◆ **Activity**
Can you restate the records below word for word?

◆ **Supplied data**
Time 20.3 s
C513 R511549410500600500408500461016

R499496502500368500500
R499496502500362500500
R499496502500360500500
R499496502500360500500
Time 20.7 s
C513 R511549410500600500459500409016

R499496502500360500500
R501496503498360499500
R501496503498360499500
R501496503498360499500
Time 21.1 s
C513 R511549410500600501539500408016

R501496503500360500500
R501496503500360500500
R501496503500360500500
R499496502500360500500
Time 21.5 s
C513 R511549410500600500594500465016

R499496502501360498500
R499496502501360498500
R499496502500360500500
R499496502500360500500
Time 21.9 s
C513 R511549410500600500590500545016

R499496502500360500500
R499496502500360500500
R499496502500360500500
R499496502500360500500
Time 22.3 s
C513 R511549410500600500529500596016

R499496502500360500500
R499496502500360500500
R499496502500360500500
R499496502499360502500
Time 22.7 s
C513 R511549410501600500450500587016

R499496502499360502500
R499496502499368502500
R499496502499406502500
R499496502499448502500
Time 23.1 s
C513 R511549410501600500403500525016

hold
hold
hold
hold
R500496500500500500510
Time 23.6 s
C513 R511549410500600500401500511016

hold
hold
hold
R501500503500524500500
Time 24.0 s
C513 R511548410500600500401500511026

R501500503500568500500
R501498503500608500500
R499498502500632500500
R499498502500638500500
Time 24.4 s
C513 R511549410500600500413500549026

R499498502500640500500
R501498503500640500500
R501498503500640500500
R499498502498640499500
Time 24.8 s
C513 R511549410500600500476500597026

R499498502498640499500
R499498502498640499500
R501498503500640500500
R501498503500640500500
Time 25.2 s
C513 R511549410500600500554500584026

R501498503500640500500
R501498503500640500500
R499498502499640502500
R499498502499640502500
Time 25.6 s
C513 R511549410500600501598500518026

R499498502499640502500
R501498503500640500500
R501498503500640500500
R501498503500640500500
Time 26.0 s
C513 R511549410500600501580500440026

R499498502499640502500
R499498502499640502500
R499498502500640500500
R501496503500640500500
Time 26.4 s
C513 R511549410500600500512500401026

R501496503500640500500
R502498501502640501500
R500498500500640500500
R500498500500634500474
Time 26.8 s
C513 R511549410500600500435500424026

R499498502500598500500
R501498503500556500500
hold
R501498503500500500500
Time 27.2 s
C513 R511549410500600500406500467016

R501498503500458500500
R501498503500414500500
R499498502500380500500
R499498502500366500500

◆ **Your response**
Time 20.3 s
C513 R511549410500600500408500461016

R499496502500368500500
R499496502500362500500
R499496502500360500500
R499496502500360500500
Time 20.7 s
C513 R511549410500600500459500409016

R499496502500360500500
R501496503498360499500
R501496503498360499500
R501496503498360499500
Time 21.1 s
C513 R511549410500600501539500408016

R501496503500360500500
R501496503500360500500
R501496503500360500500
R499496502500360500500
Time 21.5 s
C513 R511549410500600500594500465016

R499496502501360498500
R499496502501360498500
R499496502500360500500
R499496502500360500500
Time 21.9 s
C513 R511549410500600500590500545016

R499496502500360500500
R499496502500360500500
R499496502500360500500
R499496502500360500500
Time 22.3 s
C513 R511549410500600500529500596016

R499496502500360500500
R499496502500360500500
R499496502500360500500
R499496502499360502500
Time 22.7 s
C513 R511549410501600500450500587016

R499496502499360502500
R499496502499368502500
R499496502499406502500
R499496502499448502500
Time 23.1 s
C513 R511549410501600500403500525016

hold
hold
hold
hold
R500496500500500500510
Time 23.6 s
C513 R511549410500600500401500511016

hold
hold
hold
R501500503500524500500
Time 24.0 s
C513 R511548410500600500401500511026

R501500503500568500500
R501498503500608500500
R499498502500632500500
R499498502500638500500
Time 24.4 s
C513 R511549410500600500413500549026

R499498502500640500500
R501498503500640500500
R501498503500640500500
R499498502498640499500
Time 24.8 s
C513 R511549410500600500476500597026

R499498502498640499500
R499498502498640499500
R501498503500640500500
R501498503500640500500
Time 25.2 s
C513 R511549410500600500554500584026

R501498503500640500500
R501498503500640500500
R499498502499640502500
R499498502499640502500
Time 25.6 s
C513 R511549410500600501598500518026

R499498502499640502500
R501498503500640500500
R501498503500640500500
R501498503500640500500
Time 26.0 s
C513 R511549410500600501580500440026

R499498502499640502500
R499498502499640502500
R499498502500640500500
R501496503500640500500
Time 26.4 s
C513 R511549410500600500512500401026

R501496503500640500500
R502498501502640501500
R500498500500640500500
R500498500500634500474
Time 26.8 s
C513 R511549410500600500435500424026

R499498502500598500500
R501498503500556500500
hold
R501498503500500500500
Time 27.2 s
C513 R511549410500600500406500467016

R501498503500458500500
R501498503500414500500
R499498502500380500500
R499498502500366500500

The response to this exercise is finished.